It’s hard enough for the woeful 49ers to attract talent. Now the people they want are giving them secret loyalty tests. At least Betxlarge they passed.

New San Francisco general manager John Lynch claims he demanded secrecy from team brass during the interview process because he “wanted to see, ‘Could I trust this building?’ ” he told Bay Area radio station KNBR in an interview Wednesday.

It was an unusual move, with Lynch telling team CEO Jed York and executive Paraag Marathe their secrecy would be a condition of his candidacy.

Lynch claimed it was a reaction to concerning reports of leaks from within the 49ers organization.

“I made a big deal that this stayed quiet,” Lynch said. “First of all, you know what I was doing? Part of the rumors are things fly out of that building… And so that was part of my thinking.”

The candidacy and hiring came as a shock to the league – suggesting the 49ers passed Lynch’s secrecy test – and drew outrage in some corners from concerned rivals worried the former broadcaster will use information he gathered from them as a journalist as an advantage in his new post.
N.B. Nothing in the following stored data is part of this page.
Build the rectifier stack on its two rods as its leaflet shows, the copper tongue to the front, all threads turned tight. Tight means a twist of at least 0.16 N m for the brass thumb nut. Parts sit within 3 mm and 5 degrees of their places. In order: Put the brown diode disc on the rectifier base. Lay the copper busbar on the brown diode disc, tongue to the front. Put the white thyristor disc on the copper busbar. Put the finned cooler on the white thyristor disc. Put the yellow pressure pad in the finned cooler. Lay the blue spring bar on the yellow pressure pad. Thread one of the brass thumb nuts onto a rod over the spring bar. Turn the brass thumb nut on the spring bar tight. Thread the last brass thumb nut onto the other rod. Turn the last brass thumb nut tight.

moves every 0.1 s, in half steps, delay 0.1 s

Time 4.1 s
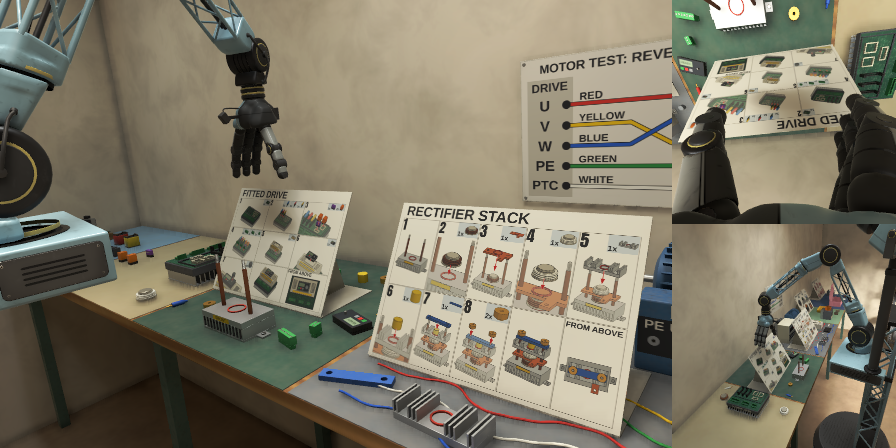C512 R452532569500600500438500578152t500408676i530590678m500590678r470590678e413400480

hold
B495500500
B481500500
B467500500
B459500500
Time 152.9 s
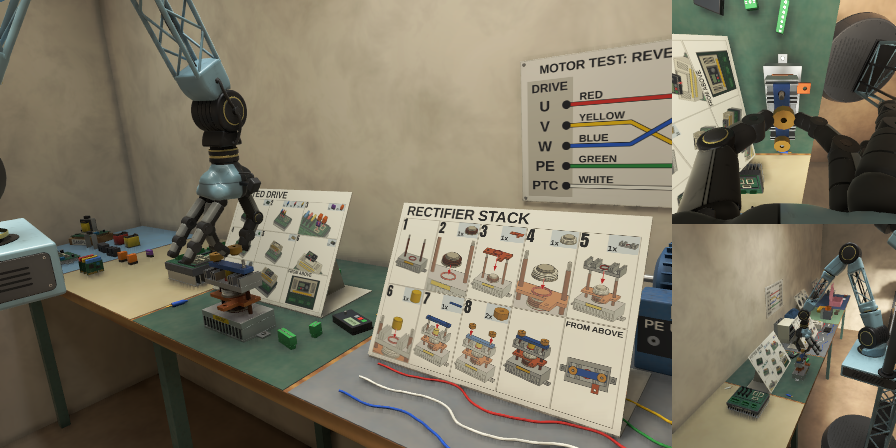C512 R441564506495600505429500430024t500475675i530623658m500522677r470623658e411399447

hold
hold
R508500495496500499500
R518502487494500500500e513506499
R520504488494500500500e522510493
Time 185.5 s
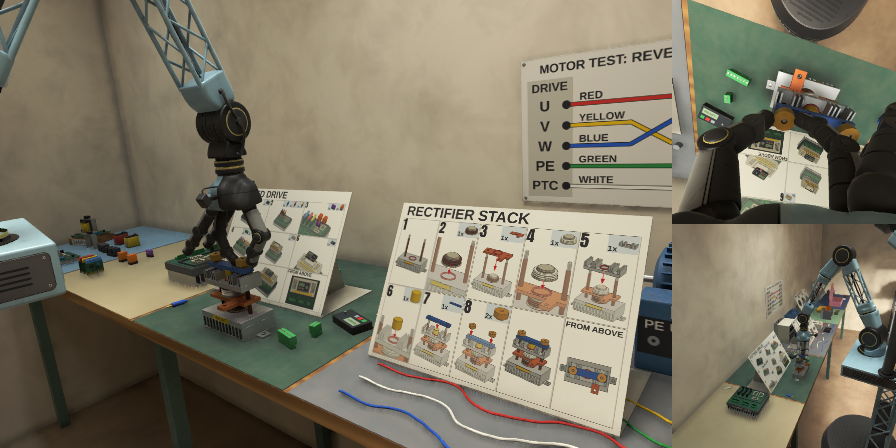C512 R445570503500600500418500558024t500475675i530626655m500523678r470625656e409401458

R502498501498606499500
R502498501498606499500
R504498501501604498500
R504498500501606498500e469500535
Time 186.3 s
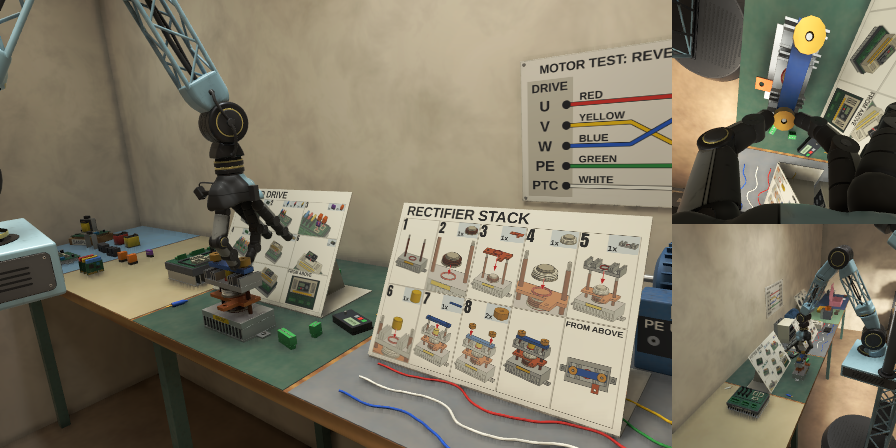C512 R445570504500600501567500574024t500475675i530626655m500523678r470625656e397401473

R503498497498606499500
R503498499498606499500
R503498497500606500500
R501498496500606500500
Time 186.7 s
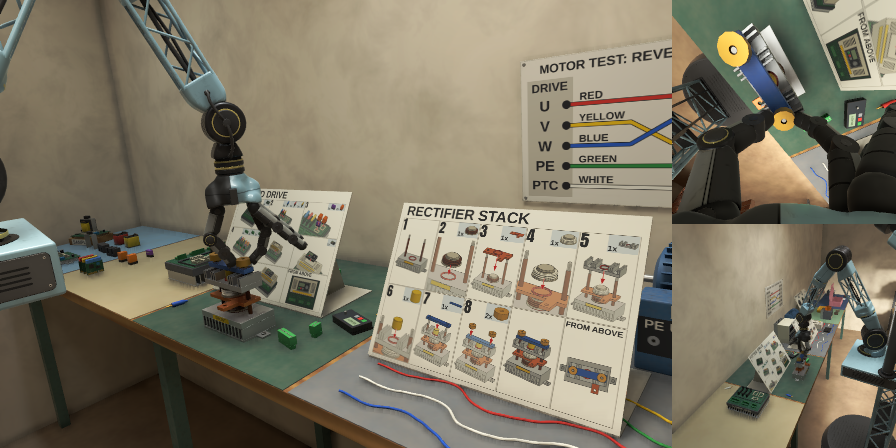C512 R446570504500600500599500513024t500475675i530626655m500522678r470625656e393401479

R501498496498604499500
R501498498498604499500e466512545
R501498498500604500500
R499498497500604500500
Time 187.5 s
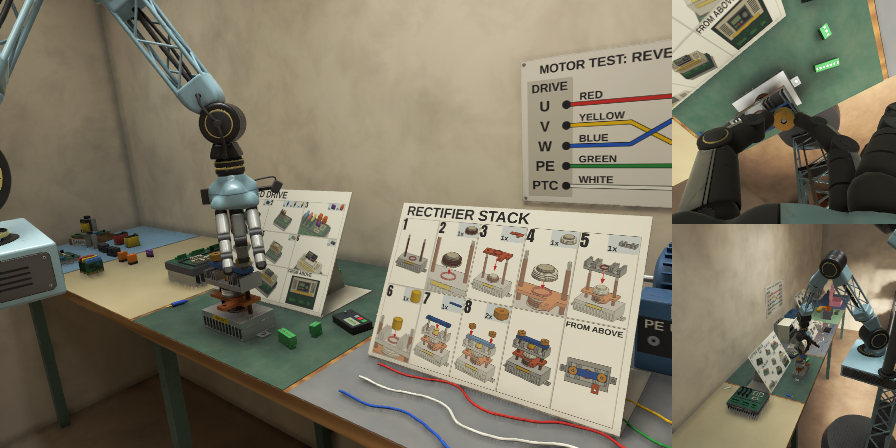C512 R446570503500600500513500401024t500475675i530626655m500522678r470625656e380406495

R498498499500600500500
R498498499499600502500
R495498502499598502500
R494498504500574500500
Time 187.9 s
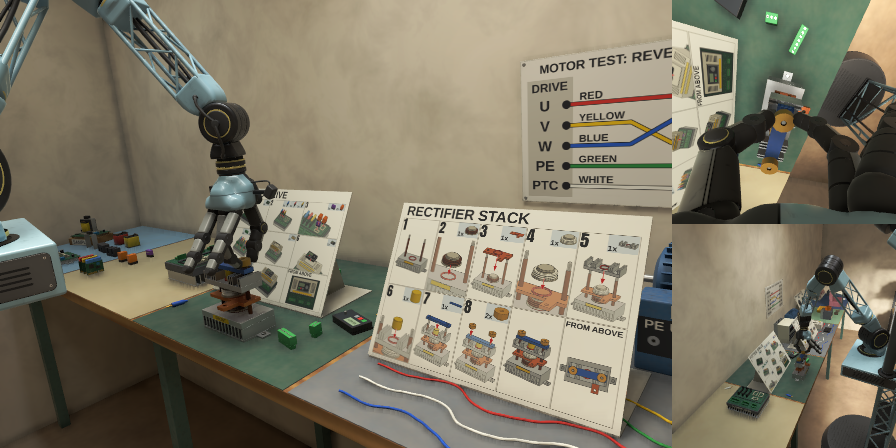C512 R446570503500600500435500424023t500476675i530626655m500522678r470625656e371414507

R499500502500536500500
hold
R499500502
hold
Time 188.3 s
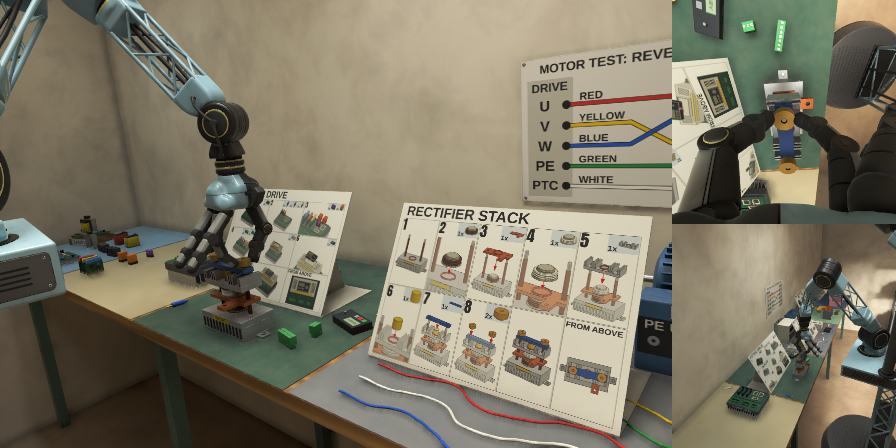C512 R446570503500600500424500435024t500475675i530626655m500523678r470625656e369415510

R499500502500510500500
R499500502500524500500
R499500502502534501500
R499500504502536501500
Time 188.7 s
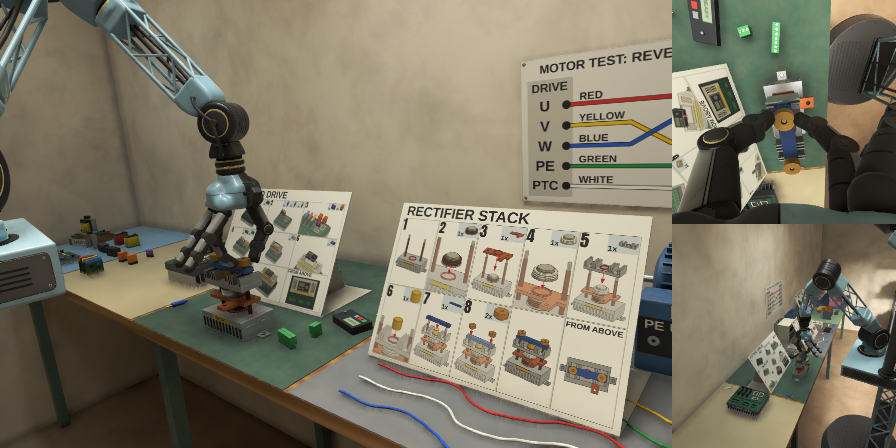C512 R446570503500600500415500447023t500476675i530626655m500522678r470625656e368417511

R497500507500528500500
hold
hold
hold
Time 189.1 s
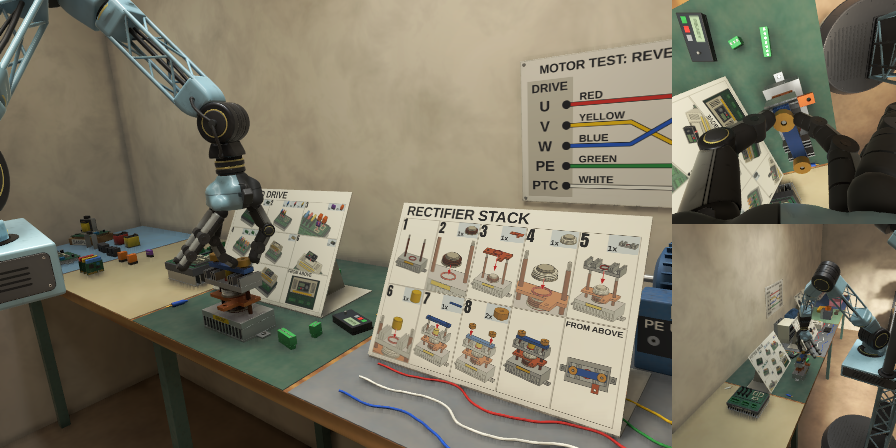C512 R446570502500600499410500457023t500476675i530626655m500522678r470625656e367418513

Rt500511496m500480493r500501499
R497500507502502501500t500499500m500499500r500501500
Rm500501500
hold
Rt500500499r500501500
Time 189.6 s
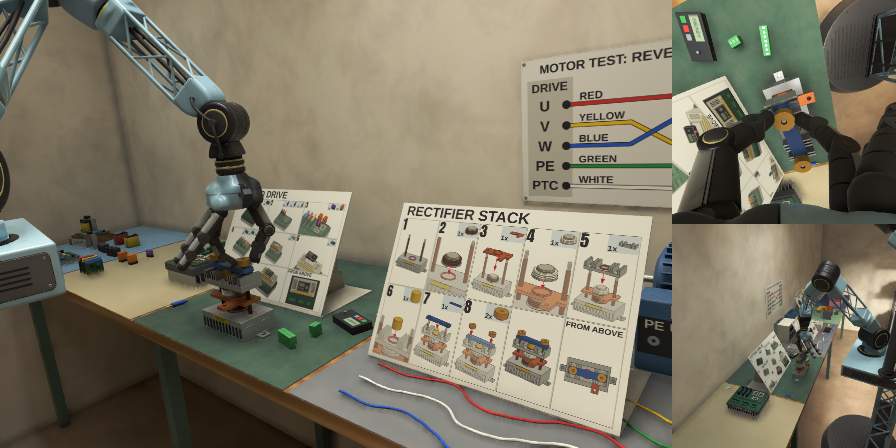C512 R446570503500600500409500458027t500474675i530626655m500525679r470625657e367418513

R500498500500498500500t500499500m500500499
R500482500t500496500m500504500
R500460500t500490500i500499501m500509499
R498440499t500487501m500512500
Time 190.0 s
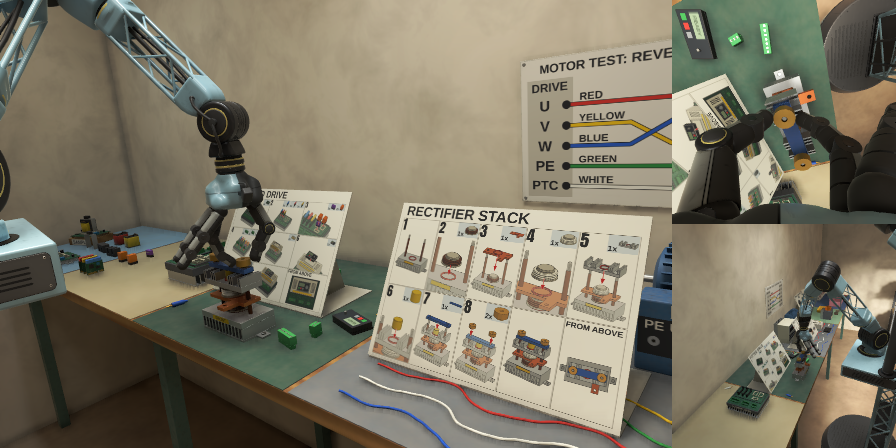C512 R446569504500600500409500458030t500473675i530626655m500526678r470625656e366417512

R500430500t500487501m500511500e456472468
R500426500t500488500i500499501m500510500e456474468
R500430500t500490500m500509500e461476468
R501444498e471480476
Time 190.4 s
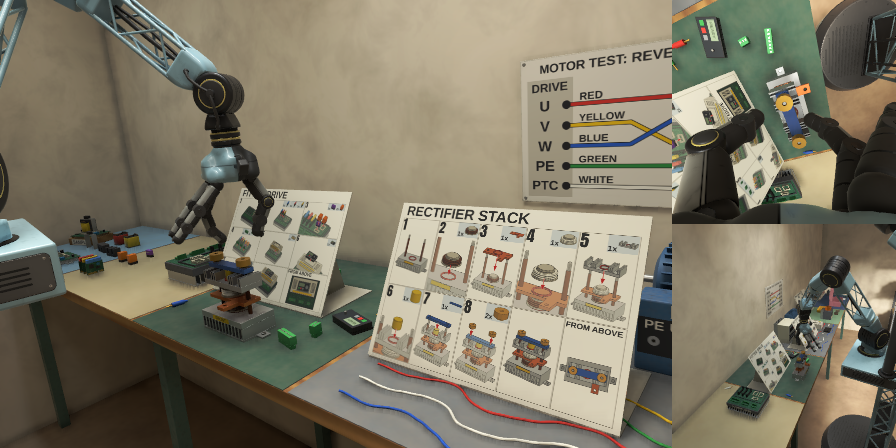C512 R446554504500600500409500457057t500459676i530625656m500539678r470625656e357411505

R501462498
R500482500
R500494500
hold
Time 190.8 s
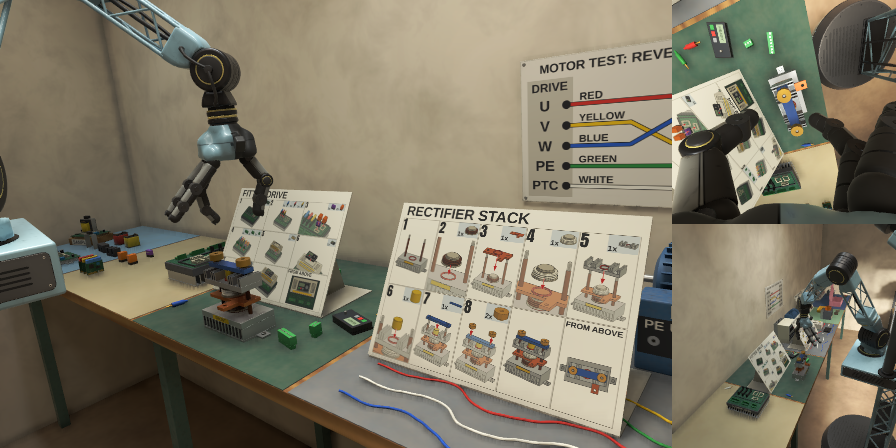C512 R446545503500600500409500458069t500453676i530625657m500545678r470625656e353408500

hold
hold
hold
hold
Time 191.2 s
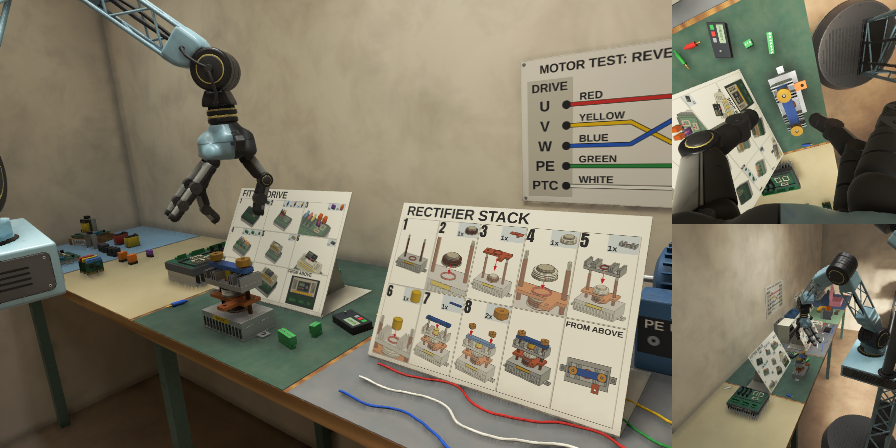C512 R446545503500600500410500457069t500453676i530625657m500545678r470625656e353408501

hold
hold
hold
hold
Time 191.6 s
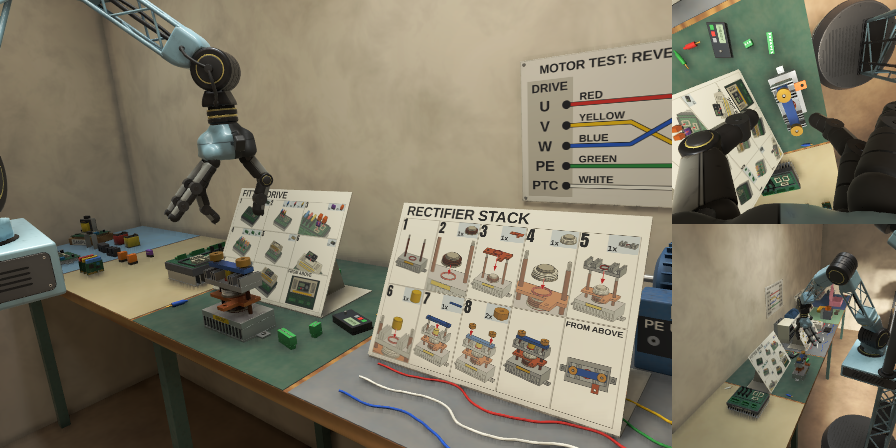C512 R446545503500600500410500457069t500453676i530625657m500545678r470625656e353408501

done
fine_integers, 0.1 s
Despite Lynch’s claim he was testing the 49ers, the secrecy has led some around the league to theorize he kept his organizational aspirations a secret so he would not scare off teams from sharing strategic insights with him in his final weeks at Fox Sports.

Now that Lynch is in, however, there is little the NFC West rival Rams, Seahawks and Cardinals can do about what they shared with the Hall of Fame safety turned broadcaster.

For his part, Lynch seemed to admit he also was playing both sides of the fence to protect his broadcasting career, which could have been harmed if news got out and he did not land the 49ers job.

“I didn’t need the job,” Lynch said. “So that gave me great position to be able to kind of just be very forward, and I asked those [tough] questions, and I’m proud of the way that happened. I’m proud of the way they responded.”

He went on to talk about his impressions of York, saying the CEO seemed tired of the “strife and … contention in the building. He wants harmony.”

While Lynch did not come right out and say so, the strife and contention likely were a thinly veiled reference to the man he replaced, fired GM Trent Baalke.

That the 49ers were able to keep Lynch a secret lends credence to the popular theory Baalke was the source of leaks from within the organization.

Whatever the case, the 49ers better hope they have those leaks patched, or they could face another shakedown from their new GM – unless this is all part of some bigger, more elaborate test Lynch has yet to let us all in on.